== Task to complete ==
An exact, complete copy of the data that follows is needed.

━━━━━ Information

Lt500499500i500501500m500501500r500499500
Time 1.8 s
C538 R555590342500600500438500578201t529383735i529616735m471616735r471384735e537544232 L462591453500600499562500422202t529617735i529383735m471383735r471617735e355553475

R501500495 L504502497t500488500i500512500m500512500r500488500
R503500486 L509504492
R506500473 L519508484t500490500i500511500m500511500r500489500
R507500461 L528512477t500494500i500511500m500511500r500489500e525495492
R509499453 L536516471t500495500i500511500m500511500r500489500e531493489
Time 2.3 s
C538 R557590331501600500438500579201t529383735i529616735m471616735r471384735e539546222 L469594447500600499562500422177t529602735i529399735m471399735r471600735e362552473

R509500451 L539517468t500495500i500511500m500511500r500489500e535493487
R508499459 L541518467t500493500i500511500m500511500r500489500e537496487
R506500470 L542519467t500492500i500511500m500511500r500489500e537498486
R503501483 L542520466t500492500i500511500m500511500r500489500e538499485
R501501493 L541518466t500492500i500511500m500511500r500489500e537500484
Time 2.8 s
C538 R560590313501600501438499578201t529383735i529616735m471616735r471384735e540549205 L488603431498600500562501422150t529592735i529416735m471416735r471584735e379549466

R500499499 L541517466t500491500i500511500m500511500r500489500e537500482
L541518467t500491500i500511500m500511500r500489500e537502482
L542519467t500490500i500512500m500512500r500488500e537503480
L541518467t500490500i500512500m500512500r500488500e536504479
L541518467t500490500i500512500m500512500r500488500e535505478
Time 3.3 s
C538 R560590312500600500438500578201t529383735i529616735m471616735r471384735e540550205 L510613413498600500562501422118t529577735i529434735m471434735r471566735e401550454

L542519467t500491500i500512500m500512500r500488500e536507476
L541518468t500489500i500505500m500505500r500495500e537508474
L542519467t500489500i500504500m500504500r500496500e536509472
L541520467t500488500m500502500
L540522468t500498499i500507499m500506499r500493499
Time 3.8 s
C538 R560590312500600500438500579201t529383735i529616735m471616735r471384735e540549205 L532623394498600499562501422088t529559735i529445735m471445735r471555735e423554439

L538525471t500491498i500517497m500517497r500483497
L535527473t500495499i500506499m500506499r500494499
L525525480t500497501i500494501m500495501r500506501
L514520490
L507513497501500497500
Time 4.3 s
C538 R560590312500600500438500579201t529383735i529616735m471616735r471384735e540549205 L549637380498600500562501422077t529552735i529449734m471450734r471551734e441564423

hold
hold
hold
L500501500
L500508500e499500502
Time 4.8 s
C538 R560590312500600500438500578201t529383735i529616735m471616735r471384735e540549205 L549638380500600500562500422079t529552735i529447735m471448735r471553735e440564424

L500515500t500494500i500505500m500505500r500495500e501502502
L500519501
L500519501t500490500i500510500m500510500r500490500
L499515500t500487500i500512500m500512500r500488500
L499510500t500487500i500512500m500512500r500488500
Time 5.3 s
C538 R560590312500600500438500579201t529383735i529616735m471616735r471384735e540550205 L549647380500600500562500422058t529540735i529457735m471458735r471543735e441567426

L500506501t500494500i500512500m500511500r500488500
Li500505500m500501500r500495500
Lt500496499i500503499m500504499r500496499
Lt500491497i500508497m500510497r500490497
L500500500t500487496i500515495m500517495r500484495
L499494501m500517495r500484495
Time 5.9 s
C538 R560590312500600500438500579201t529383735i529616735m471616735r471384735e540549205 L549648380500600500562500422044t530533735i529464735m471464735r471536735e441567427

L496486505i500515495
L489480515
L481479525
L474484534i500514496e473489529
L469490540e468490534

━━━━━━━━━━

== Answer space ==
Lt500499500i500501500m500501500r500499500
Time 1.8 s
C538 R555590342500600500438500578201t529383735i529616735m471616735r471384735e537544232 L462591453500600499562500422202t529617735i529383735m471383735r471617735e355553475

R501500495 L504502497t500488500i500512500m500512500r500488500
R503500486 L509504492
R506500473 L519508484t500490500i500511500m500511500r500489500
R507500461 L528512477t500494500i500511500m500511500r500489500e525495492
R509499453 L536516471t500495500i500511500m500511500r500489500e531493489
Time 2.3 s
C538 R557590331501600500438500579201t529383735i529616735m471616735r471384735e539546222 L469594447500600499562500422177t529602735i529399735m471399735r471600735e362552473

R509500451 L539517468t500495500i500511500m500511500r500489500e535493487
R508499459 L541518467t500493500i500511500m500511500r500489500e537496487
R506500470 L542519467t500492500i500511500m500511500r500489500e537498486
R503501483 L542520466t500492500i500511500m500511500r500489500e538499485
R501501493 L541518466t500492500i500511500m500511500r500489500e537500484
Time 2.8 s
C538 R560590313501600501438499578201t529383735i529616735m471616735r471384735e540549205 L488603431498600500562501422150t529592735i529416735m471416735r471584735e379549466

R500499499 L541517466t500491500i500511500m500511500r500489500e537500482
L541518467t500491500i500511500m500511500r500489500e537502482
L542519467t500490500i500512500m500512500r500488500e537503480
L541518467t500490500i500512500m500512500r500488500e536504479
L541518467t500490500i500512500m500512500r500488500e535505478
Time 3.3 s
C538 R560590312500600500438500578201t529383735i529616735m471616735r471384735e540550205 L510613413498600500562501422118t529577735i529434735m471434735r471566735e401550454

L542519467t500491500i500512500m500512500r500488500e536507476
L541518468t500489500i500505500m500505500r500495500e537508474
L542519467t500489500i500504500m500504500r500496500e536509472
L541520467t500488500m500502500
L540522468t500498499i500507499m500506499r500493499
Time 3.8 s
C538 R560590312500600500438500579201t529383735i529616735m471616735r471384735e540549205 L532623394498600499562501422088t529559735i529445735m471445735r471555735e423554439

L538525471t500491498i500517497m500517497r500483497
L535527473t500495499i500506499m500506499r500494499
L525525480t500497501i500494501m500495501r500506501
L514520490
L507513497501500497500
Time 4.3 s
C538 R560590312500600500438500579201t529383735i529616735m471616735r471384735e540549205 L549637380498600500562501422077t529552735i529449734m471450734r471551734e441564423

hold
hold
hold
L500501500
L500508500e499500502
Time 4.8 s
C538 R560590312500600500438500578201t529383735i529616735m471616735r471384735e540549205 L549638380500600500562500422079t529552735i529447735m471448735r471553735e440564424

L500515500t500494500i500505500m500505500r500495500e501502502
L500519501
L500519501t500490500i500510500m500510500r500490500
L499515500t500487500i500512500m500512500r500488500
L499510500t500487500i500512500m500512500r500488500
Time 5.3 s
C538 R560590312500600500438500579201t529383735i529616735m471616735r471384735e540550205 L549647380500600500562500422058t529540735i529457735m471458735r471543735e441567426

L500506501t500494500i500512500m500511500r500488500
Li500505500m500501500r500495500
Lt500496499i500503499m500504499r500496499
Lt500491497i500508497m500510497r500490497
L500500500t500487496i500515495m500517495r500484495
L499494501m500517495r500484495
Time 5.9 s
C538 R560590312500600500438500579201t529383735i529616735m471616735r471384735e540549205 L549648380500600500562500422044t530533735i529464735m471464735r471536735e441567427

L496486505i500515495
L489480515
L481479525
L474484534i500514496e473489529
L469490540e468490534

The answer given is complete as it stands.